Henry Calder

Personal information
- Full name: Henry Calder
- Born: 14 April 1858 South Stoneham, Hampshire, England
- Died: 2 May 1938 (aged 80) Southampton, Hampshire, England
- Batting: Right-handed
- Bowling: Right-arm off break
- Relations: Harry Calder (son)

Domestic team information
- 1882–1885: Hampshire
- 1892/93–1894/95: Western Province
- 1896/97: Eastern Province

Career statistics
| Competition | First-class |
| Matches | 10 |
| Runs scored | 288 |
| Batting average | 16.94 |
| 100s/50s | –/– |
| Top score | 44 |
| Balls bowled | 410 |
| Wickets | 10 |
| Bowling average | 22.20 |
| 5 wickets in innings | – |
| 10 wickets in match | – |
| Best bowling | 3/24 |
| Catches/stumpings | 5/– |
- Source: Cricinfo, 26 January 2010

= Henry Calder (English cricketer) =

English cricketer

Henry Calder (14 April 1858 – 2 May 1938) was an English first-class cricketer who played first-class cricket in both England and South Africa.

Calder was born in April 1858 at South Stoneham, Hampshire; his family could trace its history back to the famous Hambledon Club. He made his debut in first-class cricket for Hampshire County Cricket Club against Sussex at Hove in 1882. He next played for Hampshire in 1885, a season in which he made four first-class appearances. Following the loss of Hampshire's first-class status after the 1885 season, Calder continued to play second-class cricket for Hampshire until 1888. He later toured South Africa in 1891–92 with a team led by Walter Read, but did not feature in any of the matches that were retrospectively given Test status.

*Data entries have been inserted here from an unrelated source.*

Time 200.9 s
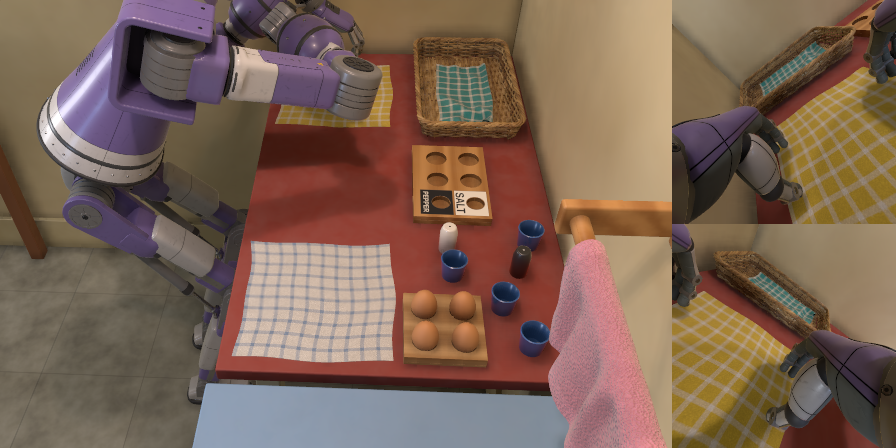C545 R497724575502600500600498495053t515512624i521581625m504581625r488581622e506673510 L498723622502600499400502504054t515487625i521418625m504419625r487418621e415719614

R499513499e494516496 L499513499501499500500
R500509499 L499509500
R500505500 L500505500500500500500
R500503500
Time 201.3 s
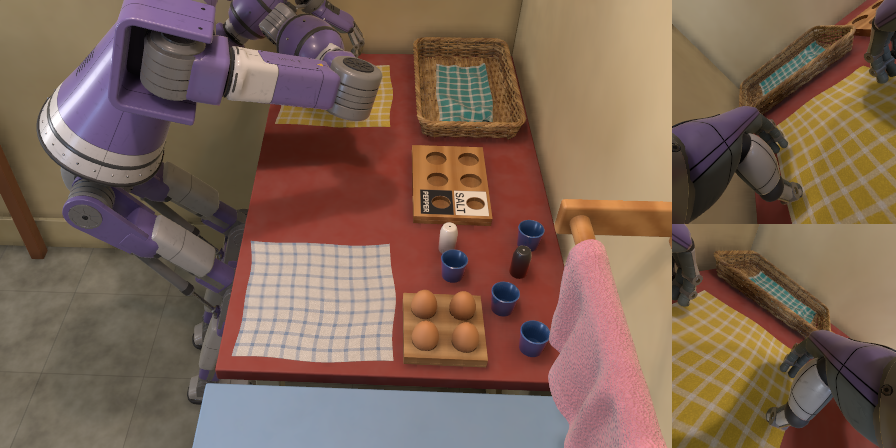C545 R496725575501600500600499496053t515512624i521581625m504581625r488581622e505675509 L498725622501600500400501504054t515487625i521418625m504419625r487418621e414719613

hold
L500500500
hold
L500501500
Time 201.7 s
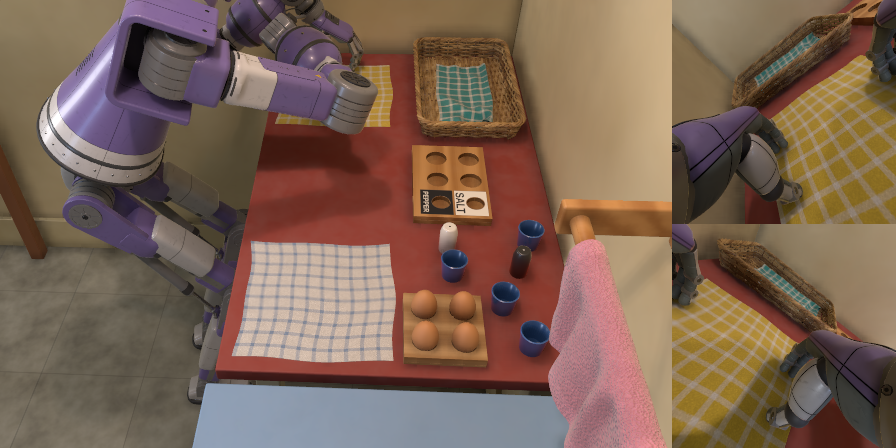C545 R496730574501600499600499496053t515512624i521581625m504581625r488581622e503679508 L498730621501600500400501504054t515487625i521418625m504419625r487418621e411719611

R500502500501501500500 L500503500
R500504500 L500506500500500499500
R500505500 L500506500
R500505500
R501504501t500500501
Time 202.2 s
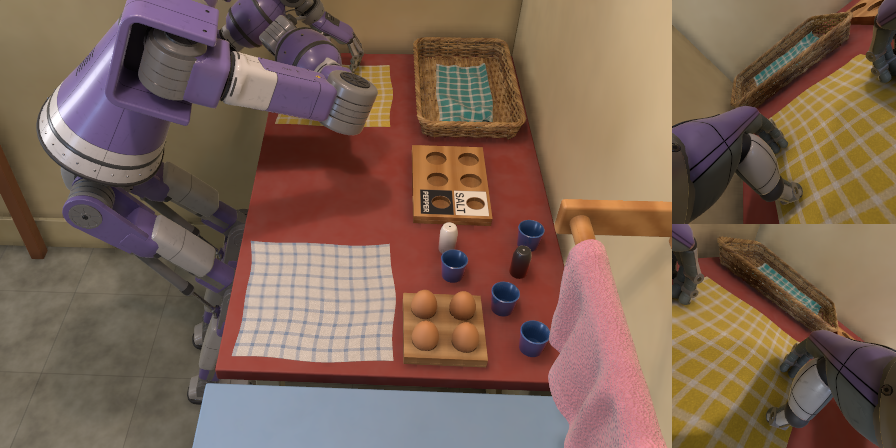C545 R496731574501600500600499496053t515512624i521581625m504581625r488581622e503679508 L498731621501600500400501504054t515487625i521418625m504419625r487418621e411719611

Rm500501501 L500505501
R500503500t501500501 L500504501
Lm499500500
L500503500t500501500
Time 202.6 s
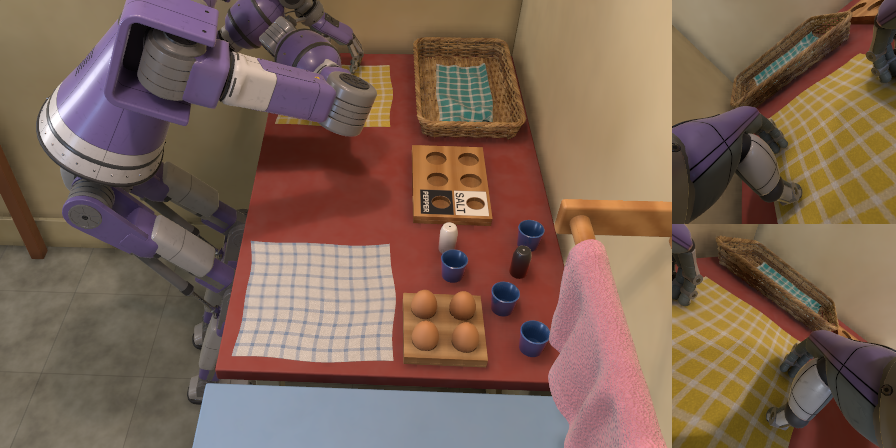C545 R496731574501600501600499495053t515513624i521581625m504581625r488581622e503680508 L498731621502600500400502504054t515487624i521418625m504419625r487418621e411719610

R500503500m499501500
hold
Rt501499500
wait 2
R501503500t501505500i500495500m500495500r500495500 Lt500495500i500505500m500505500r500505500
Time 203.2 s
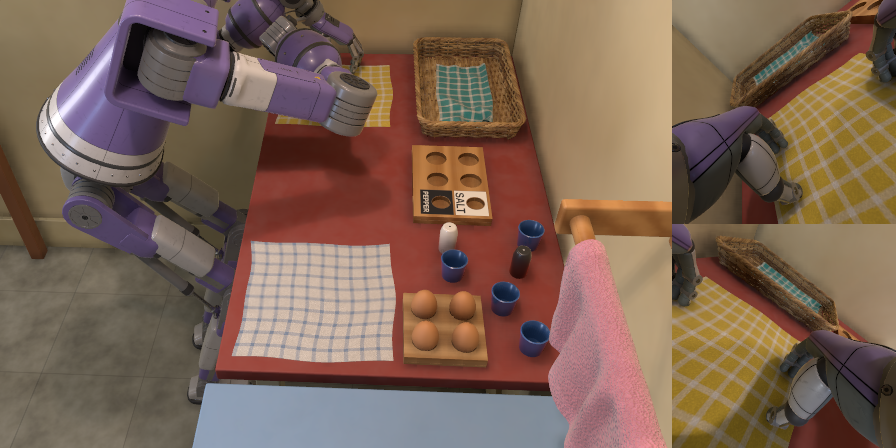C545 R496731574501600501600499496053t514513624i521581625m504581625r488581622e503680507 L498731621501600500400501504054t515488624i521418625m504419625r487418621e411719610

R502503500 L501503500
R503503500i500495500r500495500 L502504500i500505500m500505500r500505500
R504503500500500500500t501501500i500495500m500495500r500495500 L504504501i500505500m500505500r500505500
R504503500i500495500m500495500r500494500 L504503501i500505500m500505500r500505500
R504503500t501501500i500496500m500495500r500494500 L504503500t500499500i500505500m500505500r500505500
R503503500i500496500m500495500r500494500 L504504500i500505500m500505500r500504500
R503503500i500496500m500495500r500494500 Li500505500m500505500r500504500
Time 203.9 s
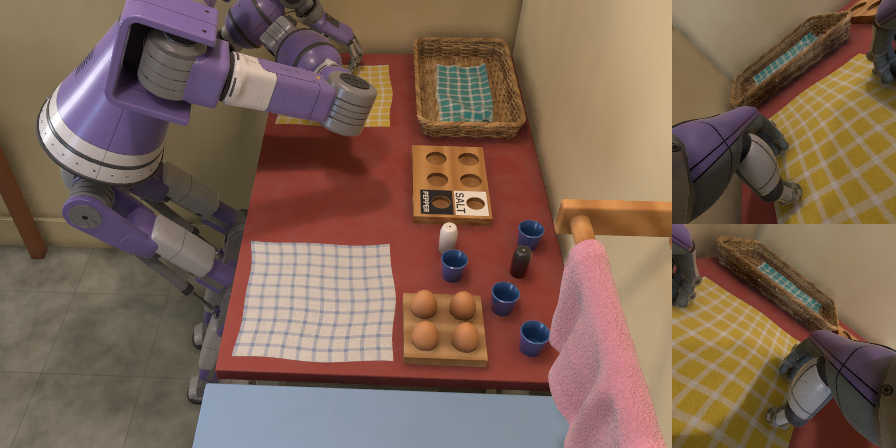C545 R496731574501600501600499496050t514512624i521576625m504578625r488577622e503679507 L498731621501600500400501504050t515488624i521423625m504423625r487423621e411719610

Shortly thereafter, Calder emigrated to South Africa, where in the 1892–93 Currie Cup he played two first-class matches for Western Province against Transvaal and Griqualand West. He captained Western Province in the final of the 1894–95 Currie Cup against Transvaal, which Western Province lost by 58 runs. He later made two first-class appearances for Eastern Province in the 1896–97 Currie Cup. In ten first-class matches, Calder scored 288 runs at an average of 16.94, with a highest score of 44. With his off break bowling, he took 10 wickets at a bowling average of 22.50, with best figures of 3 for 34. In South Africa, he had a son, Harry, who was named one of the five Wisden Cricketers of the Year in 1918.

Calder later returned to England, but emigrated back to South Africa with his family in 1921. There he tried to encourage Harry to join The Wanderers Club and pursue a career in first-class cricket, but to no avail. An accountant by profession, Calder died in Southampton in May 1938.